Member of the Alaska House of Representatives from the 4th district
- In office January 2003 – January 2007
- Preceded by: Bill Hudson
- Succeeded by: Andrea Doll

Personal details
- Born: February 14, 1953 (age 73) Lincoln, Nebraska, U.S.
- Party: Republican
- Spouse: LuAnn Bailey Weyhrauch
- Children: Benjamin, Maria, Barclay
- Alma mater: Humboldt State University, B.S., Lewis and Clark, J.D.
- Profession: Lawyer
- Website: http://www.bruceweyhrauch.com

= Bruce Weyhrauch =

American politician

Bruce Weyhrauch (born February 14, 1953) is an American attorney and former politician who represented Juneau's District 4 in the Alaska State House, Alaska, United States.

==Education and career==
Weyhrauch received his BS in natural resource planning and engineering from Humboldt State University and his JD from Lewis and Clark College, where he served as the editor-in-chief of Environmental Law.
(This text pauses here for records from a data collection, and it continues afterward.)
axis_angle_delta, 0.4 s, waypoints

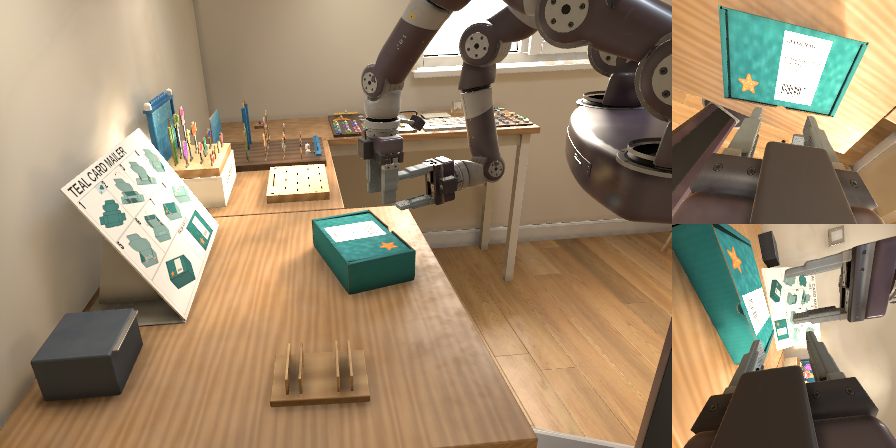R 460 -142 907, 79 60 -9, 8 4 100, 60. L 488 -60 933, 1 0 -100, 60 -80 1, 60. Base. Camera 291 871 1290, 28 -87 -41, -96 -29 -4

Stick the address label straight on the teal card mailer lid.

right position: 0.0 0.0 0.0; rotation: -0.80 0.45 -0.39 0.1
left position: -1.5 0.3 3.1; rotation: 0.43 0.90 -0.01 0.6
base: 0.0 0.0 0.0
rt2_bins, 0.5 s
Weyhrauch has operated a law office in Juneau for nearly three decades. His practice focuses on regulatory and government affairs, including labor relations and natural resources.

==Indictment, conviction and Supreme Court case reversal==

In May 2007, Weyhrauch, along with fellow Republican state House members Pete Kott and Vic Kohring, were charged in connection with a scandal involving oilfield service company VECO attempting to buy government favors in Alaska. The ensuing investigation led to the widely publicized indictment, trial and convictions of United States Senator Ted Stevens in October 2008, and the indictments and convictions of former representatives Tom Anderson and Beverly Masek and state Senator John Cowdery, as well as VECO chairman Bill Allen and vice president Richard Smith. Alaska businessmen/lobbyists Bill Weimar (former for-profit halfway house owner), Bill Bobrick, and Jim Clark, chief of staff for former governor Frank Murkowski, also were indicted and convicted. Clark's guilty plea and sentence were later vacated before he was ordered to report to custody.
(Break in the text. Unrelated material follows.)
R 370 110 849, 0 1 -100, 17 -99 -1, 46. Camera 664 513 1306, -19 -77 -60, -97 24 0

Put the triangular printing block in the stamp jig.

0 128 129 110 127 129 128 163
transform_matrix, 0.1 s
Weyrauch had been charged with bribery, extortion, conspiracy and mail fraud. After being found guilty in a trial, on October 15, 2007, he was sentenced to five years in prison. He appealed, and subsequently his proceedings were granted an indefinite stay while issues involved were re-examined by the U.S. Supreme Court. This was followed by Weyhrauch prevailing at the Supreme Court on a challenge to the honest services fraud statute. His case was decided on June 24, 2010, in association with the similar Skilling v. United States and Conrad Black case decisions.
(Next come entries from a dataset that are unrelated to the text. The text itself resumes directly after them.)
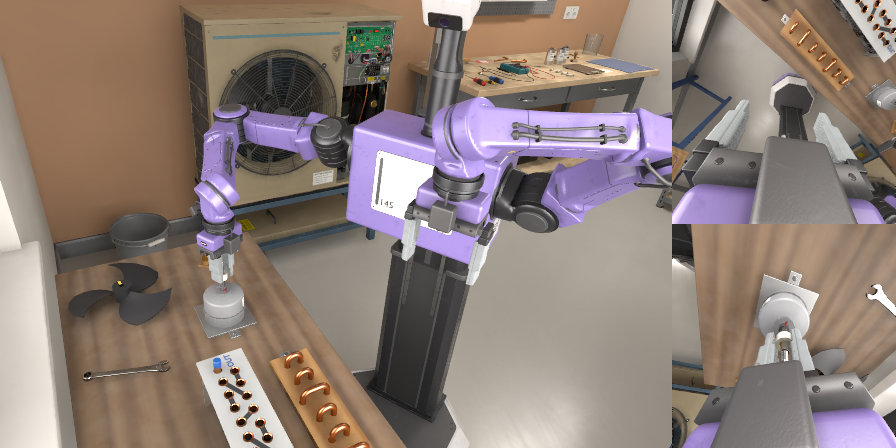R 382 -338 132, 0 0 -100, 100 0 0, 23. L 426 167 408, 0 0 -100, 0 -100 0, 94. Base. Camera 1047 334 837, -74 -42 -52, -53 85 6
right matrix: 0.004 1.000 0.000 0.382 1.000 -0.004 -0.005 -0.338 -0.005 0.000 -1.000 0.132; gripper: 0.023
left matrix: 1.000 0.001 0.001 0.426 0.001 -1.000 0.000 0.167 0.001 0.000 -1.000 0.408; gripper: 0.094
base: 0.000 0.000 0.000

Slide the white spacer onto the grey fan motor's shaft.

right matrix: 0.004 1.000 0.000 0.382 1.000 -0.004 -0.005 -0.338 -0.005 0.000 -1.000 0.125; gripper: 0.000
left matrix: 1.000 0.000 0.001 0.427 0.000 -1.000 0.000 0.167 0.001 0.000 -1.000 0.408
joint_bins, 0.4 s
Weyhrauch's federal case was remanded to the 9th Circuit Court of Appeal, and as a result of this re-examination, all federal charges were dismissed. He pleaded guilty to a misdemeanor lobbying violation, was given a suspended sentence and probation, and was fined $1,000. It was estimated he had spent $300,000 on his defense.

==Personal life==
Weyhrauch is an Eagle Scout and has served on the BSA's Southeast Alaska Council Executive Board.

===Boating incident===
Weyhrauch was stranded on Coghlan Island in the Juneau area on April 22, 2007. After he fell out of his boat at about 6 pm, he was forced to swim to the island. The Coast Guard searched for Weyhrauch during the night. A volunteer rescue team from the nonprofit organization SEADOGS found him alive at approximately 11 am the next morning.